Featured Classes Summer 2017

The College of Arts & Letters offers amazing classes. Many of them are variable content courses, which means professors organize them around a theme of their choosing, allowing them to share their particular research specialties with students.

Below is just a small sampling of the classes we're offering this Summer. Happy browsing! (View our Fall 2017 offerings.)

To view the university's full list of classes, visit the Registrar's Class Schedule Guide


"A lie, sometimes, can be truer than the truth, which is why fiction gets written.” – Tim O'Brien

Many writers have described fiction as telling the truth through lying, but how do you become a good enough liar to tell the truth? In English 221: Introduction to Fiction Writing, we will seek to demystify the art of writing fiction through reading the work of contemporary writers and exploring our own stories. The goal of this course is to spark creativity, inspire you to experiment with your writing, and uncover the stories that only you can tell.

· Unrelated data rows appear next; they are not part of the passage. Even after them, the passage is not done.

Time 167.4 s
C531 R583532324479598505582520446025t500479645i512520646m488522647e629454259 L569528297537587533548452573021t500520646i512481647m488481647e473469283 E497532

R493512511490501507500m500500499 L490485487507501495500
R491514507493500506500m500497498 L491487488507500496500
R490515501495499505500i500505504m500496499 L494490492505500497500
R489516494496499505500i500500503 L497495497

Hacking for Defense (H4D) is designed to provide USM students the opportunity to learn how to work with the Department of Defense (DoD), Intelligence Community (IC), and the Department of Homeland Security (DHS) to better address the nation's emerging threats and security challenges. We teach the student not how to build demos for generals and agency directors but to understand how to deploy solutions to our nation’s warfighters, law enforcement, and the many others charged with protecting and defending this nation’s way of life, with the speed and urgency required to compete in the modern threat environment.

This national network of classes will provide a university-based ecosystem that can develop prototypes that match DOD/DHS/IC users’ needs in months rather than years. Further, by creating a national network of colleges and universities, the Hacking for Defense program can scale to provide hundreds of solutions a year. In doing so the universities will also develop the future workforce that our country so desperately needs to allow us to counter threats at the same speed that they are generated by our adversaries.


A wonderful romp from Beowulf to Samuel Johnson, with stops to look at King Arthur and Anglo-Norman romance, Chaucer, mystery plays, psalms and sonnets, Shakespeare, Donne, Milton, satire, and Gulliver's Travels.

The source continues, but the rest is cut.